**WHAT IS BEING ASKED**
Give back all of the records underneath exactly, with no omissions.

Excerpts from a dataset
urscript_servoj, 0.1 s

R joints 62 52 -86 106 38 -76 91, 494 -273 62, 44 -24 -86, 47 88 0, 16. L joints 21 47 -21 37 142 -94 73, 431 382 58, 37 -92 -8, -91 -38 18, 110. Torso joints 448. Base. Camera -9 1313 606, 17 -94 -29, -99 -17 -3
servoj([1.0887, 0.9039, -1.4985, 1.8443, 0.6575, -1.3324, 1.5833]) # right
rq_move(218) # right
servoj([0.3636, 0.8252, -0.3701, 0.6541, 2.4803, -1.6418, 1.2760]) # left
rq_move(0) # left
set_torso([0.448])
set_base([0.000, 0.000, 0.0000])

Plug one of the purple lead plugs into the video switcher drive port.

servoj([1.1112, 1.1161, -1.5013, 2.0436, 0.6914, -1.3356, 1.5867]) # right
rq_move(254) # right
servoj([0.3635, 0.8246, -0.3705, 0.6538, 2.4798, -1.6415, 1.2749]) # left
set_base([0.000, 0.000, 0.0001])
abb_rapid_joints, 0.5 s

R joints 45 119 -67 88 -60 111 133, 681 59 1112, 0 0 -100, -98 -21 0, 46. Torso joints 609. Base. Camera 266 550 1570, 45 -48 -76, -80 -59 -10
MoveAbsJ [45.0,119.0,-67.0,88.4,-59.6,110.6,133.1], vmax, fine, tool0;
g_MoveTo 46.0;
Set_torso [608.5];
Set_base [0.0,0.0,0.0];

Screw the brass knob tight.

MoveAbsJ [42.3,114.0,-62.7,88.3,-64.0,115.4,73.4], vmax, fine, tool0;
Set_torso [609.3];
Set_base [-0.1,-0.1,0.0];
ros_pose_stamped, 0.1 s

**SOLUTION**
urscript_servoj, 0.1 s

R joints 62 52 -86 106 38 -76 91, 494 -273 62, 44 -24 -86, 47 88 0, 16. L joints 21 47 -21 37 142 -94 73, 431 382 58, 37 -92 -8, -91 -38 18, 110. Torso joints 448. Base. Camera -9 1313 606, 17 -94 -29, -99 -17 -3
servoj([1.0887, 0.9039, -1.4985, 1.8443, 0.6575, -1.3324, 1.5833]) # right
rq_move(218) # right
servoj([0.3636, 0.8252, -0.3701, 0.6541, 2.4803, -1.6418, 1.2760]) # left
rq_move(0) # left
set_torso([0.448])
set_base([0.000, 0.000, 0.0000])

Plug one of the purple lead plugs into the video switcher drive port.

servoj([1.1112, 1.1161, -1.5013, 2.0436, 0.6914, -1.3356, 1.5867]) # right
rq_move(254) # right
servoj([0.3635, 0.8246, -0.3705, 0.6538, 2.4798, -1.6415, 1.2749]) # left
set_base([0.000, 0.000, 0.0001])
abb_rapid_joints, 0.5 s

R joints 45 119 -67 88 -60 111 133, 681 59 1112, 0 0 -100, -98 -21 0, 46. Torso joints 609. Base. Camera 266 550 1570, 45 -48 -76, -80 -59 -10
MoveAbsJ [45.0,119.0,-67.0,88.4,-59.6,110.6,133.1], vmax, fine, tool0;
g_MoveTo 46.0;
Set_torso [608.5];
Set_base [0.0,0.0,0.0];

Screw the brass knob tight.

MoveAbsJ [42.3,114.0,-62.7,88.3,-64.0,115.4,73.4], vmax, fine, tool0;
Set_torso [609.3];
Set_base [-0.1,-0.1,0.0];
ros_pose_stamped, 0.1 s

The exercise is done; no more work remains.